Medicine Has Been Infected by Political Correctness
Many physicians are afraid of being berated for telling important truths. Doctors need to be able to treat us with honesty, otherwise, why are we coming to them for medical care at all?
What often starts at the top trickles down into private practices nationwide. Just take it from the American Medical Association (AMA), which recently issued a 54-page guide on politically correct language.
Another shocking case exposed that a medical student mistreated a patient because of a comment made about the student’s pronouns. Pronouns have become so important that medical students have to outwardly provide their pronouns and ask for their patient’s preferred pronouns, or else they risk failing their licensing exams.
Medical students can fail their licensing exams for not asking about preferred pronouns.
Pronouns aren’t the only gendered words medical professionals have to worry about. Don’t use “pregnant woman,” use “birthing person.” Or how about “chestfeed” instead of “breastfeed”?
Now, they can’t even say someone is “vulnerable” or “high risk.” The CDC’s “Healthy Equity Guiding Principles for Unbiased, Inclusive Communication” says to avoid those terms, as well as steering clear of “unintentional blaming.”
Ideology and Money Take Over
The problem is not just fear and political correctness, it’s also miseducation. Although it can be assumed that most doctors enter into the medical field with the genuine and positive intention to help others, they are taught much more about pharmaceuticals than nutrition. Medical schools don’t pass on adequate knowledge to future physicians on nutritional truth and weight-loss counseling.
An ICU nurse exposed her training program on Twitter, posting a screenshot that marked her quiz answer incorrect when she selected that it’s true that “obesity is a result of over eating and not exercising.”
And it's not just your primary care physician or your specialist who are experiencing this. Doctors are facing entire areas of research being deemed taboo based on ideology and race. Florida’s Surgeon General Dr. Joseph Ladapo openly admitted the problem, noting “we have had so many scientific organizations that have left the science lane and entered the propaganda lane.”
It appears that instead of being beholden to the patient and their best outcomes, many health professionals are now loyal to ideology and Big Pharma, whether or not that was their initial intent.
What’s in it for the healthcare system if drug companies can’t make money from prescription drugs? Studies have shown that prescription drugs for preventable conditions are actually the ones from which the pharmaceutical industry makes the most lucrative profits.
The pharmaceutical industry profits the most from prescription drugs for preventable conditions.
In addition, health insurance companies profit billions each quarter, transforming the healthcare industry into big business that doesn’t bat an eye at how high your premiums or claims go up.

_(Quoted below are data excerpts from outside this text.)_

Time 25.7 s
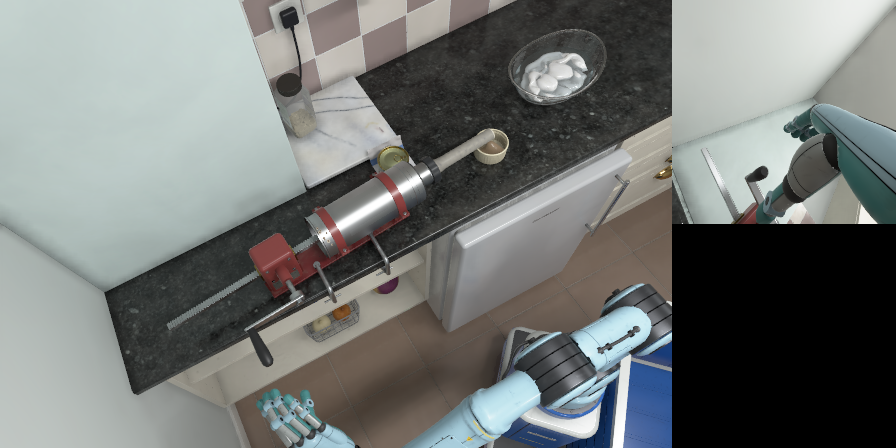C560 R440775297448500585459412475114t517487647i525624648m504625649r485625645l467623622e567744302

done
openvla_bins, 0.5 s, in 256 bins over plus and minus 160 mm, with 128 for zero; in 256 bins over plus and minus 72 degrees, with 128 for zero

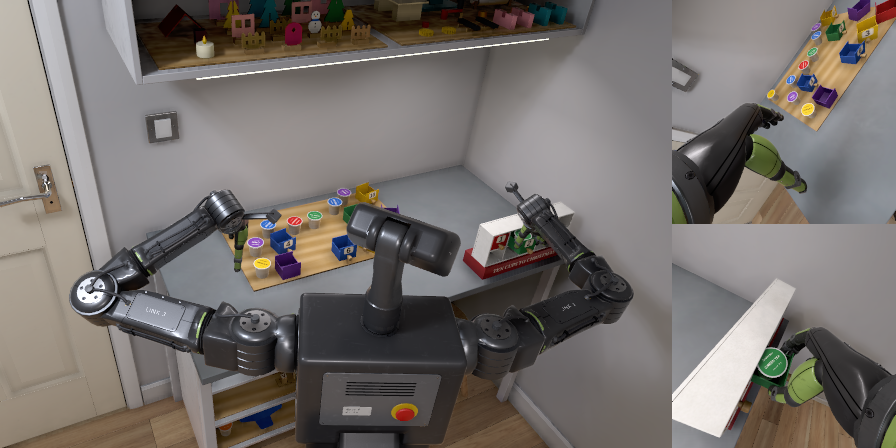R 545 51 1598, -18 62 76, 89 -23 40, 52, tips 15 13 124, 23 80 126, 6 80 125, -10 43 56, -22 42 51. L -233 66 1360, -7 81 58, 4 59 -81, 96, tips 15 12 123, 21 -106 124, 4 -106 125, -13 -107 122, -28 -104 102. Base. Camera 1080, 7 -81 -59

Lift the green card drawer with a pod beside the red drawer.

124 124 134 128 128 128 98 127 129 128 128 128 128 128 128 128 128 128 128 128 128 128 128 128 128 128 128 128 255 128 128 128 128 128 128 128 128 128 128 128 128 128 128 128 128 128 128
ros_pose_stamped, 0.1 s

To add insult to injury, prescription drug manufacturers give doctors a big payday if they prescribe more of the most addictive medications, like opioids. But it’s not just opioid prescriptions, doctors receive thousands of dollars from the pharmaceutical industry for many types of medications, speaking engagements, consulting, travel, and more.

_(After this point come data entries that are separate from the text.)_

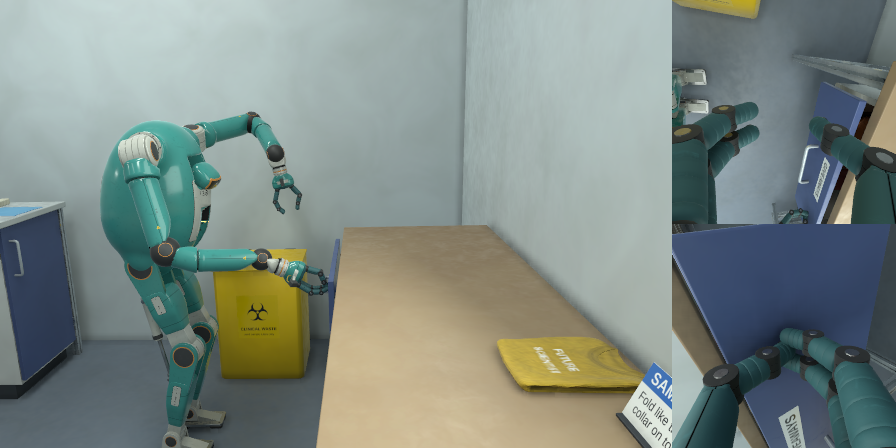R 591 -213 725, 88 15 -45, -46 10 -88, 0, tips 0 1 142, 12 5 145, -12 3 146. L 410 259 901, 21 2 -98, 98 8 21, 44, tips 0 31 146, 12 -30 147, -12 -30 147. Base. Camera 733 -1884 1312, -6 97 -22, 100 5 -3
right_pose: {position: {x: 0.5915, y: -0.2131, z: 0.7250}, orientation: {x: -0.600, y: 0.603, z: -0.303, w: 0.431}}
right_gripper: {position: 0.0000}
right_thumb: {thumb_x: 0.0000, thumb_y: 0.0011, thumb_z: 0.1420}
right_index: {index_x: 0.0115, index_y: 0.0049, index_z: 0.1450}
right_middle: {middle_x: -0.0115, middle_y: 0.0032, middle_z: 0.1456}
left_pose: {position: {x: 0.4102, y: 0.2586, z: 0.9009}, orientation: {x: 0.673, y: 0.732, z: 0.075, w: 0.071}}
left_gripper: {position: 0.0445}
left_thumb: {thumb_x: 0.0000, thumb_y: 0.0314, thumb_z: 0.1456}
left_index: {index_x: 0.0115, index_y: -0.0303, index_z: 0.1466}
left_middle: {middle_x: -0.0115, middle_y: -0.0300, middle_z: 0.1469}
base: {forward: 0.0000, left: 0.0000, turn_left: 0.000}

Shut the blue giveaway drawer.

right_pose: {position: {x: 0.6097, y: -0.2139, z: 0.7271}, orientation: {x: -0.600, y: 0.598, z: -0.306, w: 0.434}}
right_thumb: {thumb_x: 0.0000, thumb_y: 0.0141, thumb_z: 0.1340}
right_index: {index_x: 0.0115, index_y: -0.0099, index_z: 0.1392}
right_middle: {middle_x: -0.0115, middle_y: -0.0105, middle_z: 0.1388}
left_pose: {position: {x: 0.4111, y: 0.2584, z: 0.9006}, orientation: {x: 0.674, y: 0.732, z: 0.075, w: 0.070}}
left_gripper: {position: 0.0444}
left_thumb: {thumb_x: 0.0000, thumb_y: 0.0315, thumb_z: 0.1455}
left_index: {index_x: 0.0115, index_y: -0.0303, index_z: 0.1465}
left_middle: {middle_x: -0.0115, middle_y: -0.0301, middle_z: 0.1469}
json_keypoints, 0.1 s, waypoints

If there’s more of an incentive to keep you sick and medicated and less of an incentive to keep you out of the doctor’s office, then it's unsurprising to me that some medical professionals are being less than honest about the health consequences of obesity.
In some ways, it feels like manipulation when you see how the medical industry profits from your prolonged illnesses and conditions. When your own fertility and health are at stake, the last thing a doctor should do is ignore looming problems out of fear of being canceled or out of misguided education that trickles down from powerful voices at the top.
We need to rethink the way medical professionals are being trained and incentivized so that the genuine intentions they have in pursuing this career can be upheld and positively impact their patients' lives.